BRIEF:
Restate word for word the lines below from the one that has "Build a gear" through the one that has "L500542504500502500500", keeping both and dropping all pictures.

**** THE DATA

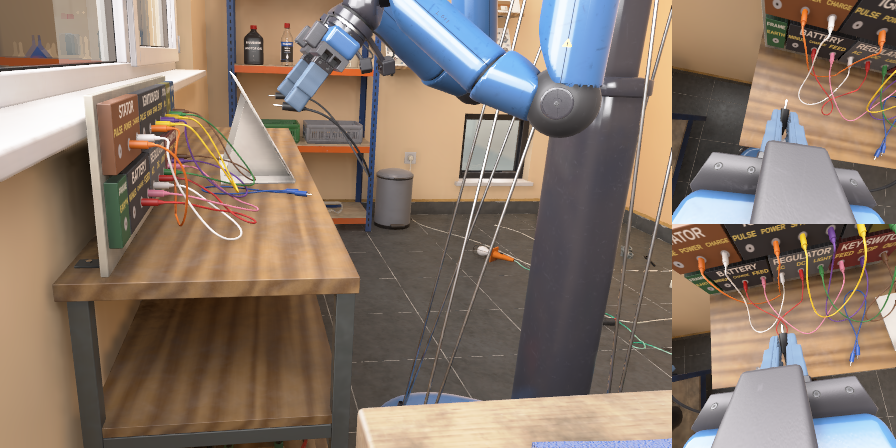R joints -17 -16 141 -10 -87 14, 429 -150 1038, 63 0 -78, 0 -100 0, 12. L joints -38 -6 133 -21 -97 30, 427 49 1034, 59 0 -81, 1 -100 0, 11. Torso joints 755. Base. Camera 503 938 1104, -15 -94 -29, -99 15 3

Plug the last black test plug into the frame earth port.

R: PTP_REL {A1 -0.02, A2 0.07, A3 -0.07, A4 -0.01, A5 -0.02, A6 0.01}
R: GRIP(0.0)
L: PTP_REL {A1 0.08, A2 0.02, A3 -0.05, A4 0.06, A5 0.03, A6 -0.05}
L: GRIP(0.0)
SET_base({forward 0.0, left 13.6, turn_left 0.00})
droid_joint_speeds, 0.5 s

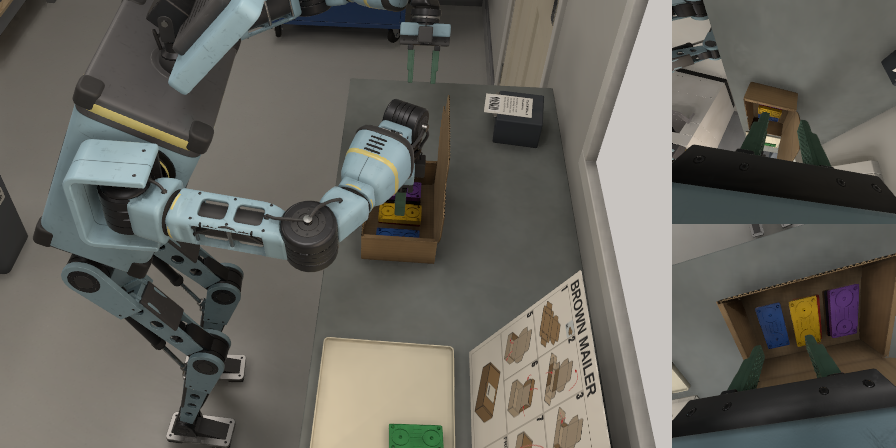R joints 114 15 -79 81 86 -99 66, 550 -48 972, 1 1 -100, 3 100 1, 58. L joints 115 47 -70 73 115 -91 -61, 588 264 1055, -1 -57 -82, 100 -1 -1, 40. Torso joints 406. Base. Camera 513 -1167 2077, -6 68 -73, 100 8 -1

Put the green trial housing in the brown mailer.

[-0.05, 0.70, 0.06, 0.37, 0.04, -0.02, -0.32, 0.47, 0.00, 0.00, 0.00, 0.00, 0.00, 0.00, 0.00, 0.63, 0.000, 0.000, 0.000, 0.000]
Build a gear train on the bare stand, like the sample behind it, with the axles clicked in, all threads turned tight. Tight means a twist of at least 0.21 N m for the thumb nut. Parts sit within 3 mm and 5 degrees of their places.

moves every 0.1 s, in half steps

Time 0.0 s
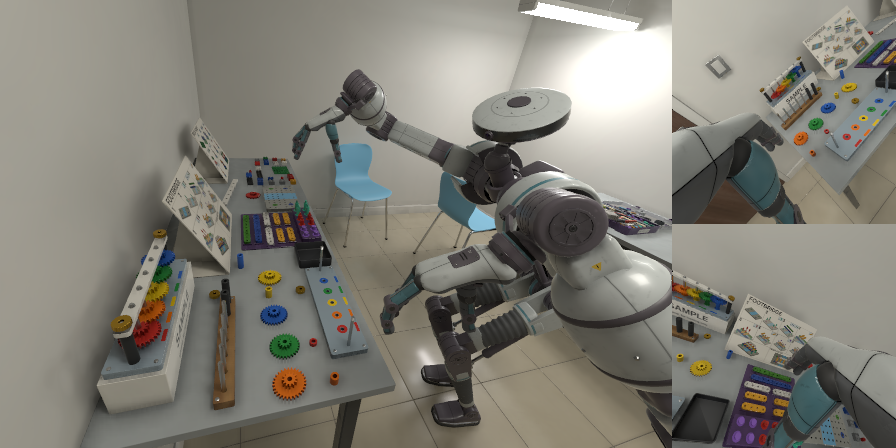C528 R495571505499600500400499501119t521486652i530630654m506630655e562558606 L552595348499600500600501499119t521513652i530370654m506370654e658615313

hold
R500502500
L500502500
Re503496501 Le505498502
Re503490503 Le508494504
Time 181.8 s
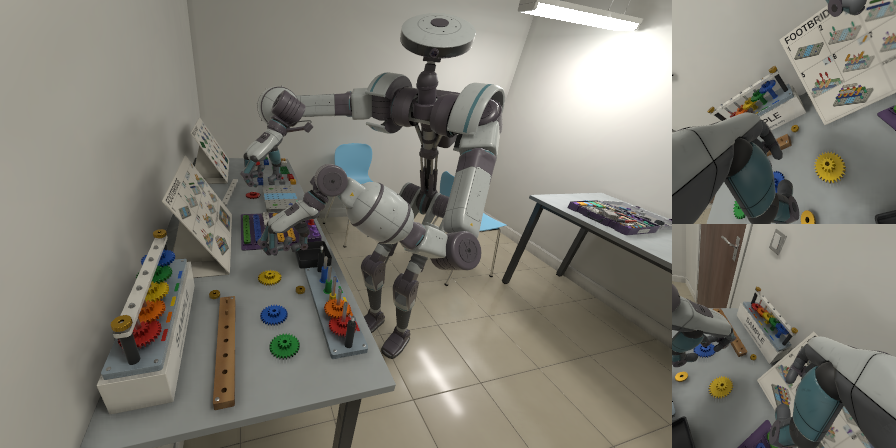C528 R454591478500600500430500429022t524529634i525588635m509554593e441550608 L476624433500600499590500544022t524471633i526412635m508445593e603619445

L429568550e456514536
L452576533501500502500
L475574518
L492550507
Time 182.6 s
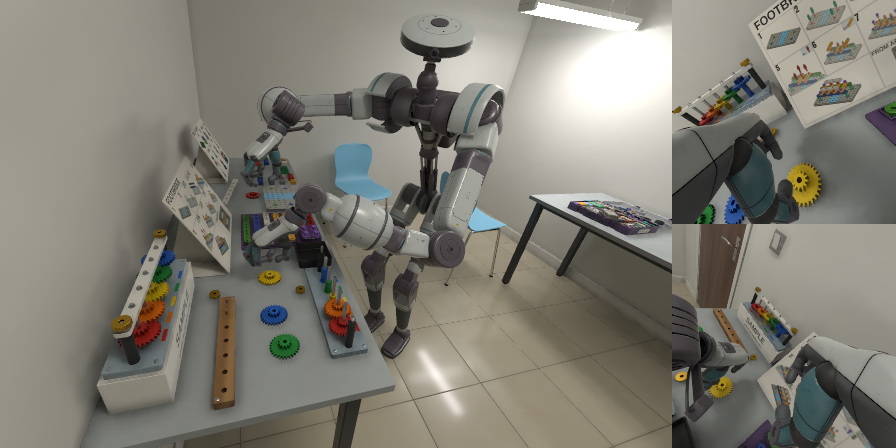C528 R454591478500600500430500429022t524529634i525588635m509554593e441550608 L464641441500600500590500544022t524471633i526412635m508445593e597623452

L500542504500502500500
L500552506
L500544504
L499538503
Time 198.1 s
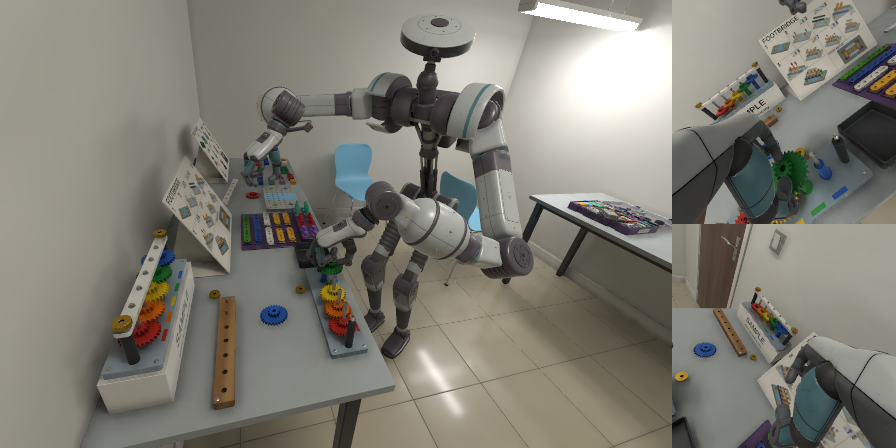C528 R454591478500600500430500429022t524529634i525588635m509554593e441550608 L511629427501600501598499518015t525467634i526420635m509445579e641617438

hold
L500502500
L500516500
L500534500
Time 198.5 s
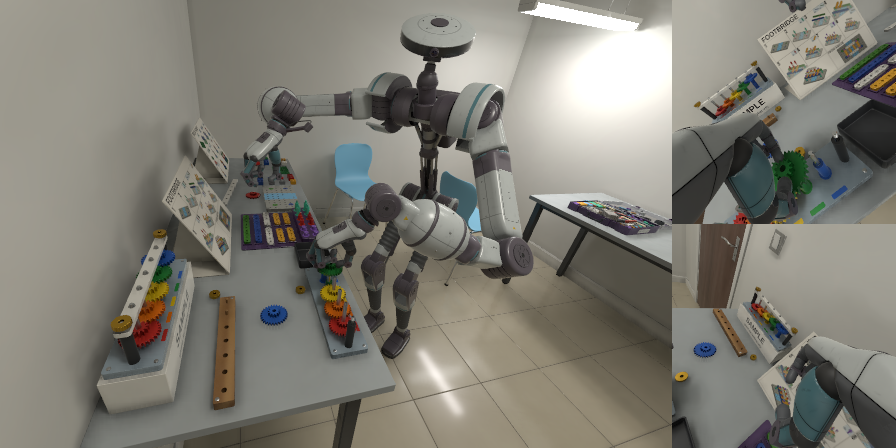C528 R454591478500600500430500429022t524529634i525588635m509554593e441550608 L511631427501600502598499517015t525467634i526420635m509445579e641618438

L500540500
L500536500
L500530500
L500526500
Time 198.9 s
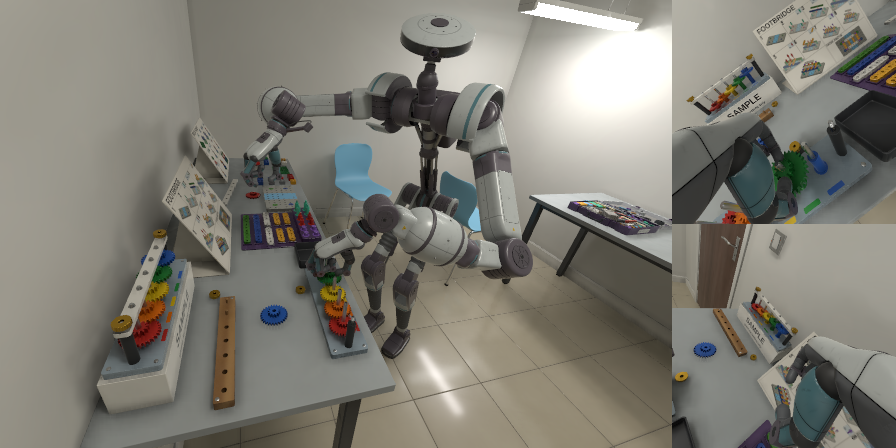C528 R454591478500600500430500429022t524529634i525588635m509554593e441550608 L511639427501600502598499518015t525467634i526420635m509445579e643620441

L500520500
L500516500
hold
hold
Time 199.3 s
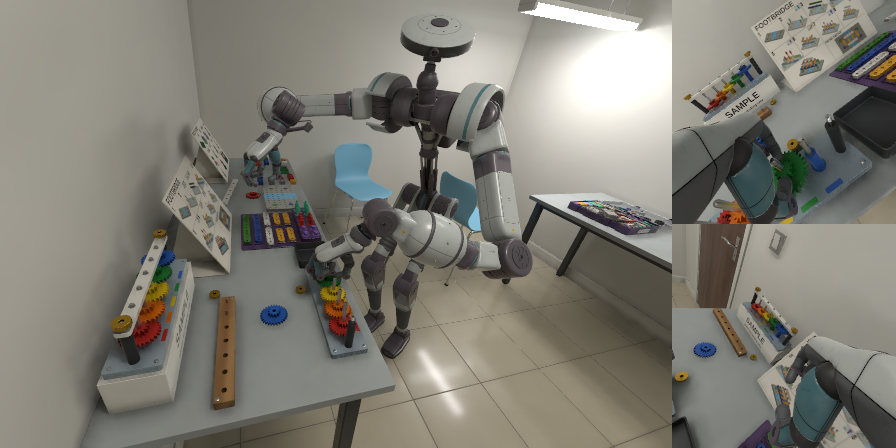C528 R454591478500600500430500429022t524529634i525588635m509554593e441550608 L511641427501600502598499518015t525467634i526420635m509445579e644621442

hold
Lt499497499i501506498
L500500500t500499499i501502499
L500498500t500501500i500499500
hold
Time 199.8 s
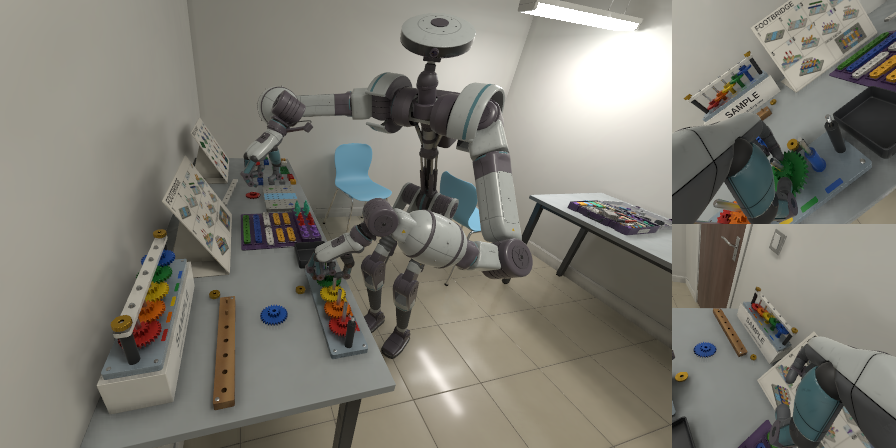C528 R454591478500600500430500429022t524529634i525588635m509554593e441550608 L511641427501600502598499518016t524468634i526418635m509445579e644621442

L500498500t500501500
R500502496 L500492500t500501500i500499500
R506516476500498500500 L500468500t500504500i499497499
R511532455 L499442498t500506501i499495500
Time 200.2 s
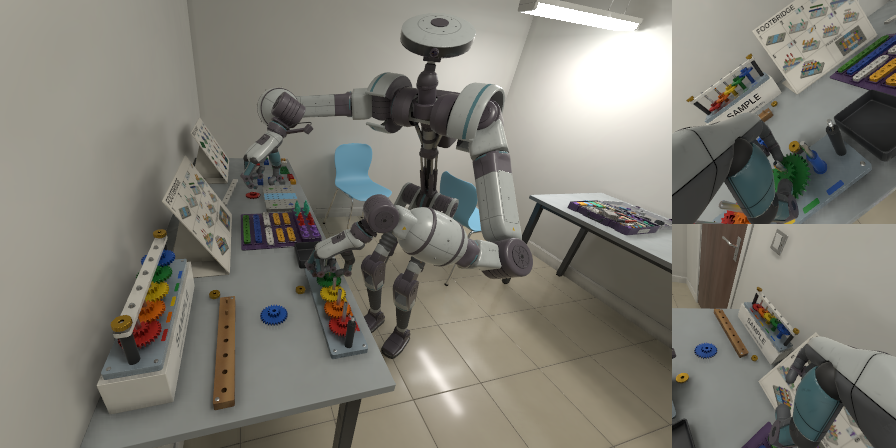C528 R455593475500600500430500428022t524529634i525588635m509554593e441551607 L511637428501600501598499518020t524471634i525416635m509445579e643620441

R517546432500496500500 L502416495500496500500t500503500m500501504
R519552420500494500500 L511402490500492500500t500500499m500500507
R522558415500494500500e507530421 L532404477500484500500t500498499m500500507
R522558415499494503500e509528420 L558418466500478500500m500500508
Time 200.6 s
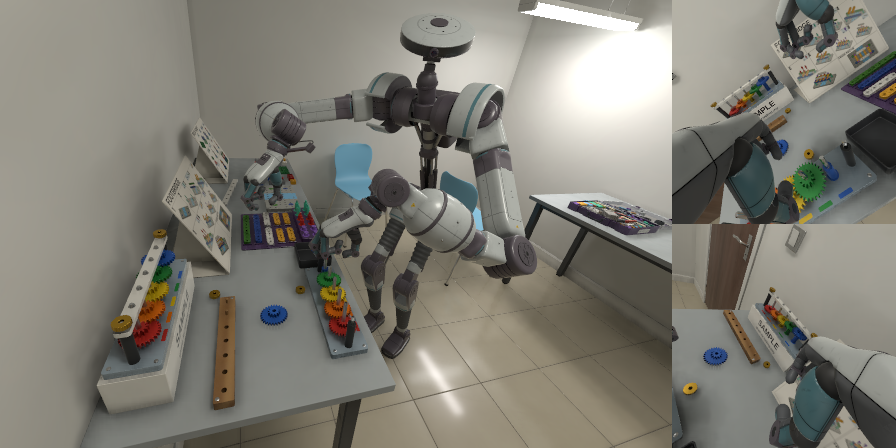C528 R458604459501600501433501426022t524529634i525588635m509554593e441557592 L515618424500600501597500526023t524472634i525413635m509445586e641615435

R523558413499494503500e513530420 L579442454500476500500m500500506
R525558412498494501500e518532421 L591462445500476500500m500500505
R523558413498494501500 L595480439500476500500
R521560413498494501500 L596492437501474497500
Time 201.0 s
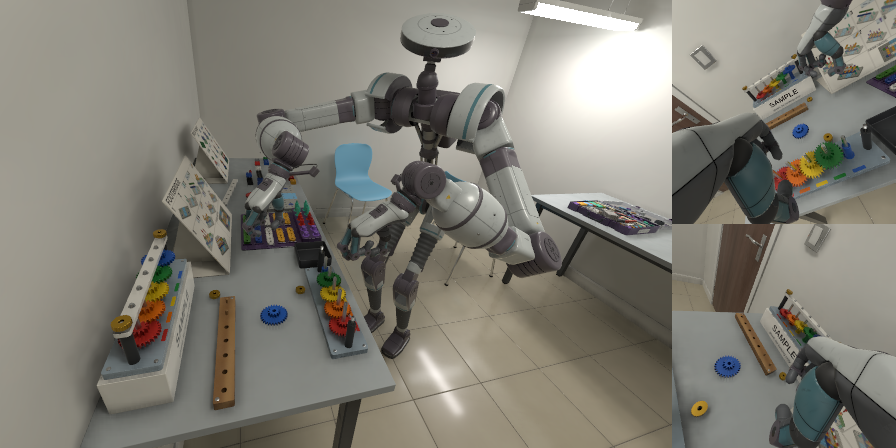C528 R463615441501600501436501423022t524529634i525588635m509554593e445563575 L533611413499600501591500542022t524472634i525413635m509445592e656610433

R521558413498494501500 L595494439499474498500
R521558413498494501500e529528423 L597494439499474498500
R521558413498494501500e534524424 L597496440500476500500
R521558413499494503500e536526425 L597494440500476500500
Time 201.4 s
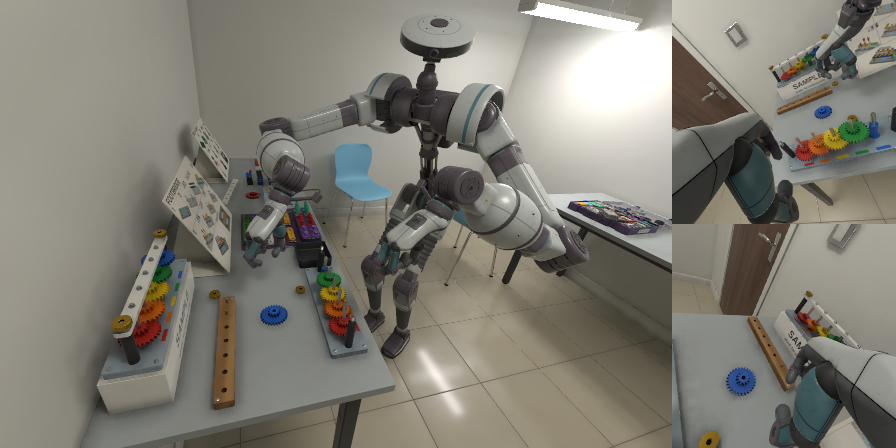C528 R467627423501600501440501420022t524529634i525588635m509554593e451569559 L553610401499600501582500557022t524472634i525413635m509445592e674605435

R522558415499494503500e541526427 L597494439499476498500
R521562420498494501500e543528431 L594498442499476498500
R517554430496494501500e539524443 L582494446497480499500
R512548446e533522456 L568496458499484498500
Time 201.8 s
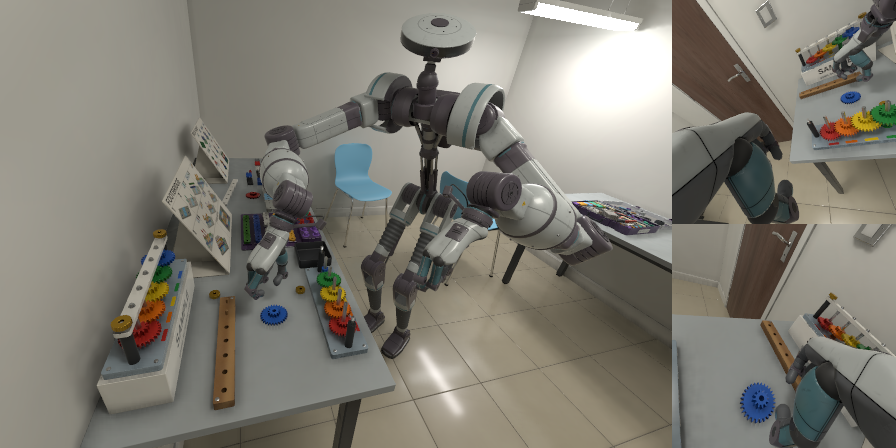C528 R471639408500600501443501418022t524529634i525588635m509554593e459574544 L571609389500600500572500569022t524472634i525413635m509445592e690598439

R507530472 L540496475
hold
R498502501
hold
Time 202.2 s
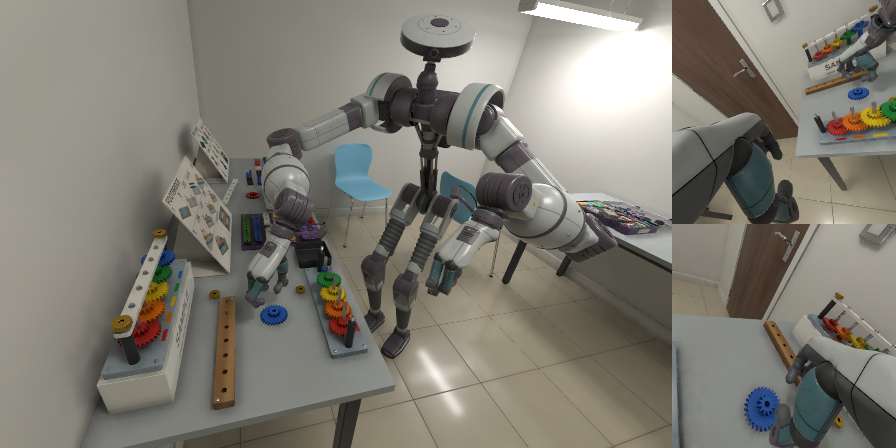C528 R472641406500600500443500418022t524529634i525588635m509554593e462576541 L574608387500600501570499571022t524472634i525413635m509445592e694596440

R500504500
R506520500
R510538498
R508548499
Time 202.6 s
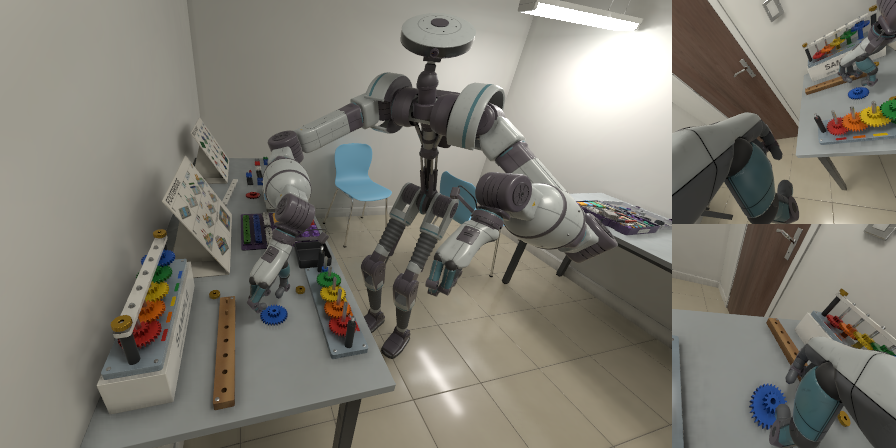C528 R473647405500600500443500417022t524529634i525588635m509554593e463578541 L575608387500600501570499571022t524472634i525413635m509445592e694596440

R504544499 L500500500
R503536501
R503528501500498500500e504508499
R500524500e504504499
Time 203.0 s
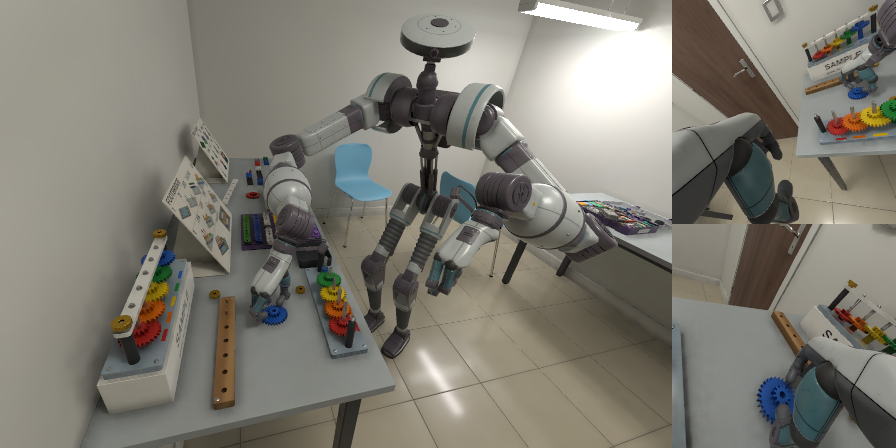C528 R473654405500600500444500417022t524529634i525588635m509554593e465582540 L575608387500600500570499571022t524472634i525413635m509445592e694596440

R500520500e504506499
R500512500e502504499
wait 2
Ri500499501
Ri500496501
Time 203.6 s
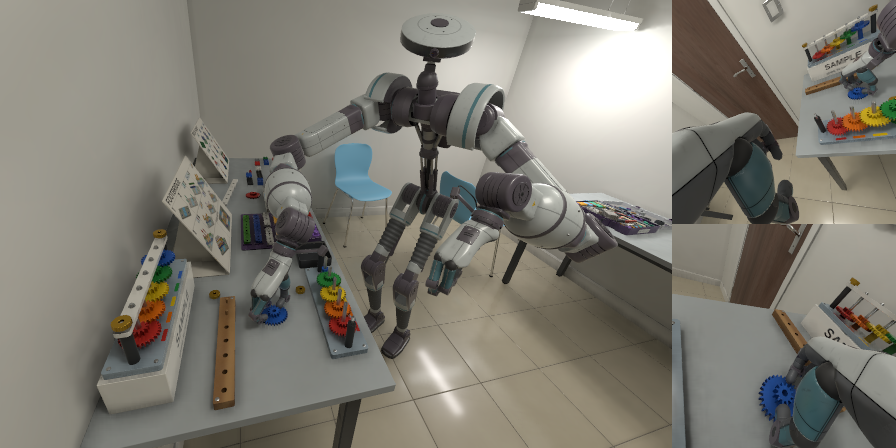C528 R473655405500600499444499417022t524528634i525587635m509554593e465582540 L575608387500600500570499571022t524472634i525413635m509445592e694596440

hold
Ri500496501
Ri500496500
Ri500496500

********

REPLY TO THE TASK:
Build a gear train on the bare stand, like the sample behind it, with the axles clicked in, all threads turned tight. Tight means a twist of at least 0.21 N m for the thumb nut. Parts sit within 3 mm and 5 degrees of their places.

moves every 0.1 s, in half steps

Time 0.0 s
C528 R495571505499600500400499501119t521486652i530630654m506630655e562558606 L552595348499600500600501499119t521513652i530370654m506370654e658615313

hold
R500502500
L500502500
Re503496501 Le505498502
Re503490503 Le508494504
Time 181.8 s
C528 R454591478500600500430500429022t524529634i525588635m509554593e441550608 L476624433500600499590500544022t524471633i526412635m508445593e603619445

L429568550e456514536
L452576533501500502500
L475574518
L492550507
Time 182.6 s
C528 R454591478500600500430500429022t524529634i525588635m509554593e441550608 L464641441500600500590500544022t524471633i526412635m508445593e597623452

L500542504500502500500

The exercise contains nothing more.